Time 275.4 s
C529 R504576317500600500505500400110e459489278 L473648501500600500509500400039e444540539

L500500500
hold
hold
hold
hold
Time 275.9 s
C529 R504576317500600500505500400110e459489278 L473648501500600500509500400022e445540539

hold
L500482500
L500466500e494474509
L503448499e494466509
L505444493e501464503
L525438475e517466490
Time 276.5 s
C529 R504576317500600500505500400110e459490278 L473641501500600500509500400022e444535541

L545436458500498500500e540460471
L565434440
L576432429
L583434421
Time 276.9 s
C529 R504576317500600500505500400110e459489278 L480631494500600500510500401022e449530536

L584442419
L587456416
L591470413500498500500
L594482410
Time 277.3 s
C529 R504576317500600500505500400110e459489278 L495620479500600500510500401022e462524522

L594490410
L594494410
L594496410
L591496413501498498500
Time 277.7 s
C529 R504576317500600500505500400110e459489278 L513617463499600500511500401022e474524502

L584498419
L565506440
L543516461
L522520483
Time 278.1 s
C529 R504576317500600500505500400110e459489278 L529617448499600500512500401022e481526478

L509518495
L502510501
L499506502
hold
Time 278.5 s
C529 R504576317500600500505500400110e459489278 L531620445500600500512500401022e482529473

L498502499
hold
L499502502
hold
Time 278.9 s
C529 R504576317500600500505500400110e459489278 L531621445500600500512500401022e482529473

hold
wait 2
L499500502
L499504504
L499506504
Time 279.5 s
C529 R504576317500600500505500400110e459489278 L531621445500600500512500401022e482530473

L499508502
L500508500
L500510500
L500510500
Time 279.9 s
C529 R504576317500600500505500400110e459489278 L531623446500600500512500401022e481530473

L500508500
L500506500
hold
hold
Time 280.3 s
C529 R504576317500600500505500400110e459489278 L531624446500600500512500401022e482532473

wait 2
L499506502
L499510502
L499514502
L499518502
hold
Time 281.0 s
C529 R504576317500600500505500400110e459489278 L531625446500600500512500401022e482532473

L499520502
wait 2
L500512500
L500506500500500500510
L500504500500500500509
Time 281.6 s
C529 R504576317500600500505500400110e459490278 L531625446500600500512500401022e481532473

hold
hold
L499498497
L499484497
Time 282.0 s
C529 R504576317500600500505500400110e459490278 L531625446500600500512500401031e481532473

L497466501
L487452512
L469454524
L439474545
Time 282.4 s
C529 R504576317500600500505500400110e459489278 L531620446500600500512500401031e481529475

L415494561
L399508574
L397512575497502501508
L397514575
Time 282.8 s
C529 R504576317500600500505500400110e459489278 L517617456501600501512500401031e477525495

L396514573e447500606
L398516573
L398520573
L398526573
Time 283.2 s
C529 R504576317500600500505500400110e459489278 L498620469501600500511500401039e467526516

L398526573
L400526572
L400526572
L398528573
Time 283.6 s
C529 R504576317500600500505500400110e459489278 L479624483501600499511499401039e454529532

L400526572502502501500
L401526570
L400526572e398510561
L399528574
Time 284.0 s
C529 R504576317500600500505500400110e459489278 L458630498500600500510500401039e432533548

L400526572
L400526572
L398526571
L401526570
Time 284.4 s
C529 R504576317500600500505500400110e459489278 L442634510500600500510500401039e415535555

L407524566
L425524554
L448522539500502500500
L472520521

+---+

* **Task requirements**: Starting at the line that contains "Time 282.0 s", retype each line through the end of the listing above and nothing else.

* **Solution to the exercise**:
Time 282.0 s
C529 R504576317500600500505500400110e459490278 L531625446500600500512500401031e481532473

L497466501
L487452512
L469454524
L439474545
Time 282.4 s
C529 R504576317500600500505500400110e459489278 L531620446500600500512500401031e481529475

L415494561
L399508574
L397512575497502501508
L397514575
Time 282.8 s
C529 R504576317500600500505500400110e459489278 L517617456501600501512500401031e477525495

L396514573e447500606
L398516573
L398520573
L398526573
Time 283.2 s
C529 R504576317500600500505500400110e459489278 L498620469501600500511500401039e467526516

L398526573
L400526572
L400526572
L398528573
Time 283.6 s
C529 R504576317500600500505500400110e459489278 L479624483501600499511499401039e454529532

L400526572502502501500
L401526570
L400526572e398510561
L399528574
Time 284.0 s
C529 R504576317500600500505500400110e459489278 L458630498500600500510500401039e432533548

L400526572
L400526572
L398526571
L401526570
Time 284.4 s
C529 R504576317500600500505500400110e459489278 L442634510500600500510500401039e415535555

L407524566
L425524554
L448522539500502500500
L472520521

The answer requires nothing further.